Why, the Global War on Terror is the perfect moral framework for raising my son! What a quaint little idea, the notion that warfare is an opportunity for "real men" to show valor. I think that one died sometime in August 1914, along with several million other soldiers in the trenches of France. It certainly was gone by the time of the Second Iraq War of 1990-1991, in which bombs did most of the killing. Given the reference here, one might add that "finishing the job" would also call upon skills such as an understanding of Arabic, Persian, Pashtun, Parsi, and Urdu, or perhaps the domestic politics of Arab and Central Asian states, listening to other people's ideas and information, etc....but of course all that bookish nonsense is for sissies, and what everything comes down to is whether an infantry grunt can pull the trigger when he sees a turban. Assuming he can find one to shoot.

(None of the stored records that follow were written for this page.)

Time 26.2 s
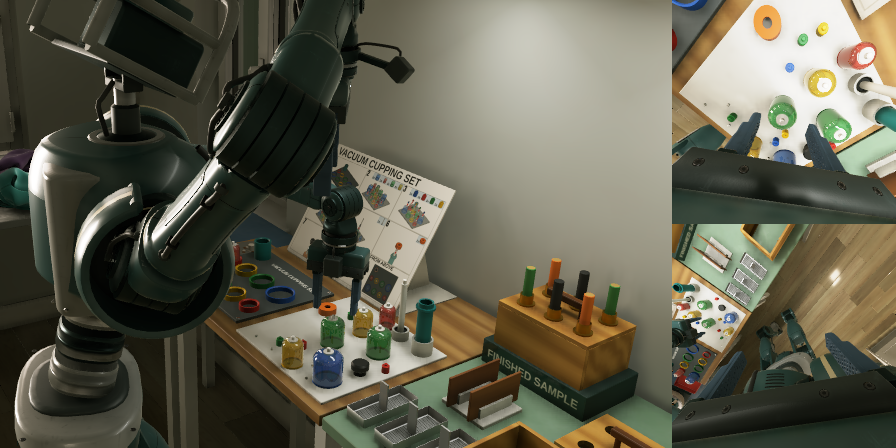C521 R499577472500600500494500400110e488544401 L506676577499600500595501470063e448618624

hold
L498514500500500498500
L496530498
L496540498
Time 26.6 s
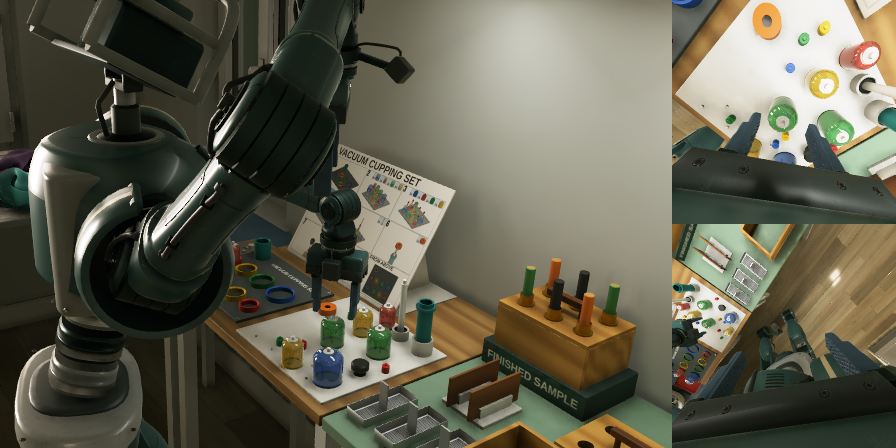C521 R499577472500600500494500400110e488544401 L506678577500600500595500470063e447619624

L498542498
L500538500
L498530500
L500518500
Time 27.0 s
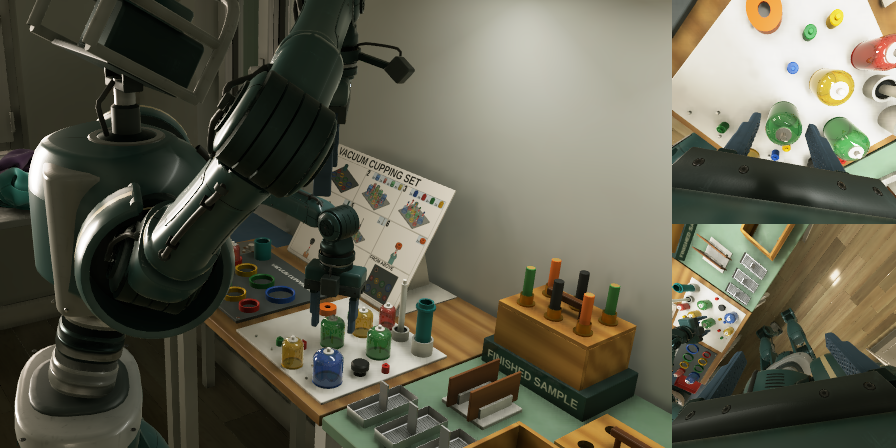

Also of note is the way emotional literacy is downplayed when, as the author freely admits right in the first paragraph, his biological father abandoned him in childhood, and his stepfather didn't pay attention to him. Hmm. So what the author's deficient male parents really needed was the ability to shoot a .50 caliber M88? Then they wouldn't have been tempted to dump their parental responsibilities on their wives while they went off to be manly? Seems like these dudes were lacking in a few other qualities, too, like the willingness to stick around and just do the work of a parent, "finishing [a] job" which for the most part doesn't include Courage, Honor, or Gentlemanliness, and if you're lucky and don't live on the south side of Chicago, doesn't involve guns.

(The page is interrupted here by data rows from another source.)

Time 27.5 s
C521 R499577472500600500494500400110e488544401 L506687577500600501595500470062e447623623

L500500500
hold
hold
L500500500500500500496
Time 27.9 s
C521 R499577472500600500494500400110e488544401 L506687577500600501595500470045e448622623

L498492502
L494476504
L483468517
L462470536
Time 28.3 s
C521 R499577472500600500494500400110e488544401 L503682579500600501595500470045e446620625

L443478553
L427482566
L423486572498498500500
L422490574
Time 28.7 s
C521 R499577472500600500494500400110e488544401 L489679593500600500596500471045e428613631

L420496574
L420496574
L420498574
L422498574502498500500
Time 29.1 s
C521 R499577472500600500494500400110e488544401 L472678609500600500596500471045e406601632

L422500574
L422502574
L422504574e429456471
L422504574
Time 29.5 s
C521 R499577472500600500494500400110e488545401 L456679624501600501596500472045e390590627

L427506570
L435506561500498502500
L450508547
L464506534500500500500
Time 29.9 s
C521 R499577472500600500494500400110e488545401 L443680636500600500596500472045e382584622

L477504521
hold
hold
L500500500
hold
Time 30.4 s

Which is not to say that Courage, Honorableness, etc. are bad qualities. But why do they belong only to men? I like Honorable and Courageous women. I'll take help and inspiration whenever I can get it. While this guy's kids are learning how to Honorably and Courageously fight over a rubber ball, his neighbor's daughters are probably acing the SAT and getting into better schools and landing the jobs that will drive the economy. And Gentlemanliness, if it means anything at all in this post-medieval age in which most "real men" couldn't manage to fit into a suit of armor without serious liposuction, seems to me centered on respect for the weak. This is a universal value that we should ALL aspire to, regardless of gender, age, race, or anything else. Ironic twist: the very idea of Gentlemanliness, as derived from the courtly culture of late medieval Italy and Spain, is in fact heavily influenced by the high MUSLIM culture of the period, with some pagan residues thrown in. So, dad, you want your kid to be like the noble Black Saracen in The Song of Roland? The one who kills the Christian hero? Bravo! Those particular "barbarians" were reading Greek long before your own ancestors could spell their name.

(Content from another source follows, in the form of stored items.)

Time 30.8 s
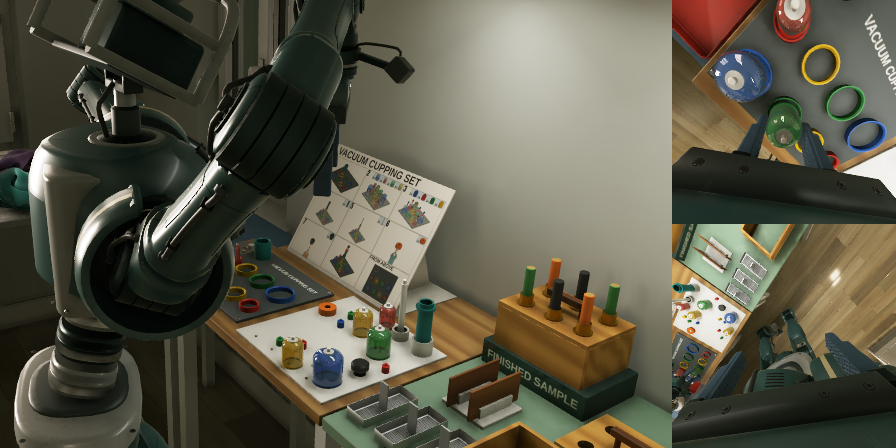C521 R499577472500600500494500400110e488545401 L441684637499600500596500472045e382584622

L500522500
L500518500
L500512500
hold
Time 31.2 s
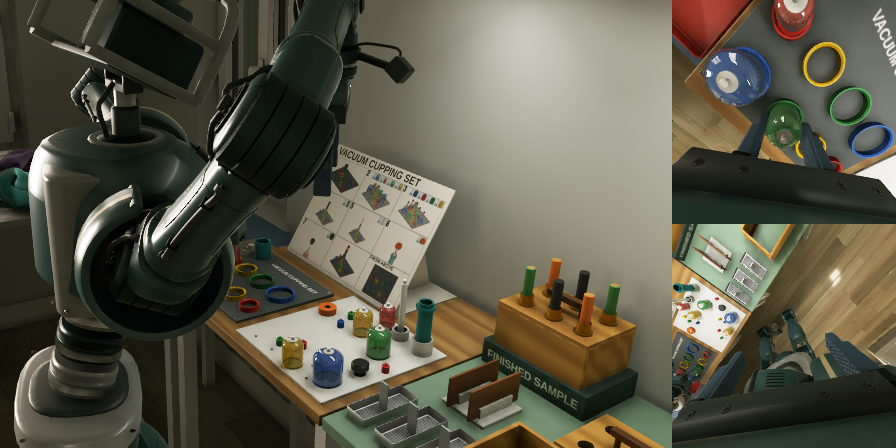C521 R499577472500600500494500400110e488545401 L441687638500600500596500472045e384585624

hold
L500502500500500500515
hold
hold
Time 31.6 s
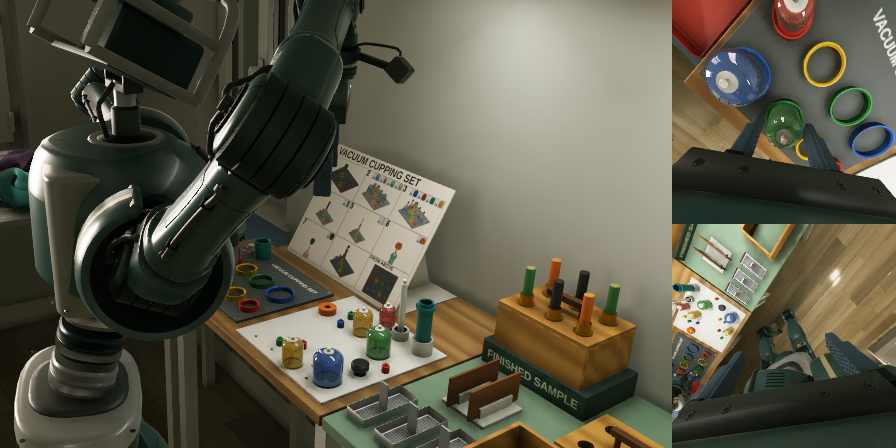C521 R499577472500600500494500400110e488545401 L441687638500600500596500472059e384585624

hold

I'll give the guy credit for admitting he's a couch potato from a broken home -- this itself is an index of how far we've come -- although rhetorically-speaking, anything less would have immediately alienated the educated women who read the WSJ as well as many of the moderate men -- and for suggesting that boys need moral training in addition to open-ended physicality. But if this is the conservative version of modern fatherhood, then I'm nostalgic for the days of old-fashioned Judeo-Christian patriarchy, rather than this pagan code that essentially consists of being able to use a gun and stand up to Osama bin Laden. Let's see this guy's kids use those skills when they get laid off for the first time.

2 comments:

Unknown said...

It's amazing to me that we still haven't gotten past the ridiculous idea that emotions are for girls and being tough is for boys. As if the warmongering instinct is the sign of a real man. I'd like to think that we'll evolve a bit more as a society as more people recognize how ridiculous these ideas are.

chicago pop said...

Glad you feel that way, TH, and good to know there's a bastion of common sense down in Texas.